Подъезд встретил меня букетом зловонных ароматов. То ли умерла кошка, то ли прописалось несколько бездомных, то ли варили мет, то ли все сразу. Впрочем, запахами меня сложно напугать. На стене первого этажа красной краской было написано: «Выход есть» и стрелка к выходу из подъезда. Между этажами красовался союз «а». На втором этаже другая надпись: «Смерти нет!». Получается, когда спускаешься вниз, читаешь: «Смерти нет, а выход есть», а когда поднимаешься, то: «выход есть, а смерти нет». Интересно, чье такое творчество?
На третьем этаже еще одна надпись: «Все стены исписали, уроды!». На четвертом – репродукции известных картин: «Боярыня Морозова», «Девочка с персиками», «Явление Христа народу», «Девятый вал», «Утро в сосновом бору». Целая галерея, блин. На пятом этаже ничего не было. Тут живет моя мать.

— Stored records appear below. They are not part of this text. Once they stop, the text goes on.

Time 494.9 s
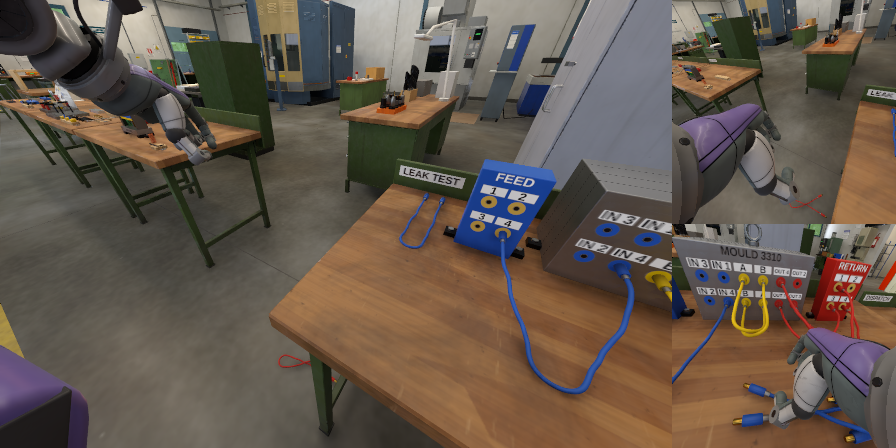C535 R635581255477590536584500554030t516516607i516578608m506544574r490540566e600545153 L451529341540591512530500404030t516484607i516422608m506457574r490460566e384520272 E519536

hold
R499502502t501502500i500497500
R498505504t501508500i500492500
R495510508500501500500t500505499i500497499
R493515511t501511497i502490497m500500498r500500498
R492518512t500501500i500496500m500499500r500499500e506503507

Штукатурка неравномерно отваливалась со стен, походя на проплешины Виктора Онопко – уникального футболиста, который умудрялся опускаться на колени и лысиной выбивать мяч из своей штрафной, когда намного проще это было делать ногами. Еще он играл в «Спартаке», а потом помогал в качестве тренера Слуцкому и целовал флаг ЦСКА. Предатель. Но речь не о нем. Повсюду была грязь различных видов и оттенков, желтые разводы на стене и полу (не лень же было кому-то подниматься на пятый этаж, чтобы облегчить душу), хорошо, хоть шприцев не было, и только звонок матери выделялся своей относительно потускневшей белизной первозданного вида. Неудивительно. К ней никто не ходил, звонок практически ни разу не был использован. Я нажал. Раздалась дурацкая трель. Не люблю звучание дверных звонков.
Открывать не торопились. Может, опять выпила и отрубилась? А может, и нет дома. Набрал на мобильный. Так же тихо. Ну вот, навестил мамочку. Поцеловал проем, можно смело возвращаться домой. И тут дверь открылась.
– Илья?
Ну, не огромный же кусок урана.
Она стояла в замызганном рваном халате, в рваных тапках, из которых торчали костлявые пальцы с огромными ногтями. Лицо желто-фиолетовое и такое же сморщенное, как подвявший лимон, волосы растрепаны. Не хватало только бородавки на носу, и на конкурсе красоты среди ведьм она бы точно претендовала на победу. Глядя на нас было легко перепутать, кто смертельно болен, а кто нет.
Мать попыталась улыбнуться, но вышло жутко, так, словно Земля стремительно начала превращаться в пустыню, люди на грани выживания стали молиться, чтобы выпал дождь, он, разумеется, не торопился, сохраняя интригу, и вот, наконец, решил, что пора, молитвы были услышаны, и пошел дождь, все выбежали на улицу, вскинули руки к небу, а дождь оказался кислотным.
Я обнял ее. Кислый и настолько мощный запах, что даже перебил ароматы подъезда, ударил мне в нос сильнее Майка Тайсона.
– Мам, ты давно была в ванной?
– Не помню.
– Пошли скорее, пока кто-нибудь еще не увидел тебя такою.
– А смысл? – пыталась возразить она, но я быстро затолкал маму внутрь и закрыл дверь.
– Так дело не пойдет.
– Какой вообще смысл во всем этом? Все напрасно и пустое.
– Давай не будем устраивать декаданс. Лучше отправим тебя в ванну и хорошенько отмоем от всего этого, – я окинул взглядом квартиру. Та же грязь, паутина, куча пустых бутылок, огромные липкие пятна на полу. – Квартиру тоже неплохо бы отмыть.
– Не трави ты мне душу, Илюша, – в рифму заголосила мать.
Я оставил ее слова без внимания и так же хладнокровно затолкал в ванну, открыл воду, сунул под струю. Это отрезвило ее, хотя не казалось, что она была пьяной.
– Сынок, хватит, я захлебнусь.
Я выключил кран.
– Я рада, что ты пришел, – теперь улыбка вышла намного естественнее и приятнее.
– Я тоже рад. А теперь прими, пожалуйста, ванну.
– Зачем?
– Как бы тебе сказать? От тебя несет, как от помойного ведра.
– Не говори так. Я твоя мать! – возмутилась она.
– Вот помоешься, тогда и станешь на нее похожа, а пока что я вас не знаю, женщина.
– Чего?
– Ничего. Спинку потереть? Или справишься?
– Справлюсь, – буркнула она, а я захлопнул дверь.
Вытащил с балкона ведро,
вытащил с балкона швабру,
вытащил с балкона тряпку,
вытащил с балкона пустые бутылки,
вытащил с балкона телевизор, сам не знаю, как он там оказался.